Hi Jon, I really didn't know that pancake ice wasn't common in the Arctic - that's really interested. And then, the findings from the research blew me away! "They concluded that the presence of the pancake ice reduced the wave heights by 40% over a 5 km distance." I want to know more about what impact this is going to have on.. well... everything! Thanks for the journal!

Judy Fahnestock

Hi Jon, The question I have for you is "Have you been seasick before?!". What an exhilarating time to be collecting data (as long as one was not seasick) and what interesting findings! Do you know what determines the size of the pancakes and if they differ between the Arctic and Antarctic Oceans? Thanks for this update on the CODA findings.

Jon Pazol

Judy, when I spent time on the USCGC Healy, I had one day (out of 6 weeks), when I got seasick. We were in 18-30 foot waves and were mapping so we had to maintain a course. Consequently, the ship was pitching and rolling. I was on one of the lower decks cleaning up a lab with a Shopvac and the combination of that, plus the ship's motion, made for an unpleasant day. Other than this incident, I've been fortunate to not get too motion sick, but I would expect that in the situation on the CODA expedition, I might have been.
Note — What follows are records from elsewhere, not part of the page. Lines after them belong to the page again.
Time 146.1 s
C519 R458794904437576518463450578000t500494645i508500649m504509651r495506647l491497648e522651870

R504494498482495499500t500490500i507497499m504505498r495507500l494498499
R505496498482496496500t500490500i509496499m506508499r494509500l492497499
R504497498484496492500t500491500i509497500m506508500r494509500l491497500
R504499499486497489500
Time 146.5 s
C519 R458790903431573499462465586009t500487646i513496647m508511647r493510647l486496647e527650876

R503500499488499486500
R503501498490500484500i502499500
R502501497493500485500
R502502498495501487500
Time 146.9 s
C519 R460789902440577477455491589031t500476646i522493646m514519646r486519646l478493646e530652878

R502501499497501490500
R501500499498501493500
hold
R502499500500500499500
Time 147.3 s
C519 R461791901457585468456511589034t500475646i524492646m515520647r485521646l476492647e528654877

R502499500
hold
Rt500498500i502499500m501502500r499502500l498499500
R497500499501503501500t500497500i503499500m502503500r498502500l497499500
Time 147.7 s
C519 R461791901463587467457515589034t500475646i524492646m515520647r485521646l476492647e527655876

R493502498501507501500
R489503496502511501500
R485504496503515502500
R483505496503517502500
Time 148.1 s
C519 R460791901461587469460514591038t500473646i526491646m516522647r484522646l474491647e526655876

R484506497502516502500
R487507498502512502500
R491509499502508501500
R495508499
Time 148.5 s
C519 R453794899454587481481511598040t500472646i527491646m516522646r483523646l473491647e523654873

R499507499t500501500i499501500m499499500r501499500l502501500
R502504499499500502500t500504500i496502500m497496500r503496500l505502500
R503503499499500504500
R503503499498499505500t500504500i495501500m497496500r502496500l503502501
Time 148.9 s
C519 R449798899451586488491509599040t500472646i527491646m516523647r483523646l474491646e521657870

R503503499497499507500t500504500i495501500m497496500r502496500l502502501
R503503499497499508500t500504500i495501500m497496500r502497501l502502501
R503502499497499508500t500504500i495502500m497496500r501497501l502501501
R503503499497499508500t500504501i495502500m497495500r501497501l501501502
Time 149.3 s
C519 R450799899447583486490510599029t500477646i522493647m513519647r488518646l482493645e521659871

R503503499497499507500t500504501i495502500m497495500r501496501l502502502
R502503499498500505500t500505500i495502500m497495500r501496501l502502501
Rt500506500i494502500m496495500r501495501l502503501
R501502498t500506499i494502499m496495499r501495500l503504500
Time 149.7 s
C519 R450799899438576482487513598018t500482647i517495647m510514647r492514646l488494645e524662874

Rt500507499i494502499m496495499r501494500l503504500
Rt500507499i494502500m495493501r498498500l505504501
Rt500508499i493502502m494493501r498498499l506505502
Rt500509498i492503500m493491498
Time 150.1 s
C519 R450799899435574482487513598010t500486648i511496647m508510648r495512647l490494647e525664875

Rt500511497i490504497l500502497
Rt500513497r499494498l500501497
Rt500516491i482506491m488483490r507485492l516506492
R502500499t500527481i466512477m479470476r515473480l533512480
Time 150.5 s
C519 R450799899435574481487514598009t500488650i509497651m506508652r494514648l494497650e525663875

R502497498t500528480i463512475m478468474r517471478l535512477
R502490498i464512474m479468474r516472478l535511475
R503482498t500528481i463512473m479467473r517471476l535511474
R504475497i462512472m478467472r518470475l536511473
I don't know the difference in Arctic vs. Antarctic pancake ice, but I can find that out and post in the future.

Erin T.

Awesome question and information Jon! I think a lot about explorers like Matthew Henson and Robert Peary and experiences and near death situations endured to know more about the Arctic. Unfathomable. I would like to think I am prepared to do just about anything. Mind blowing to think about really.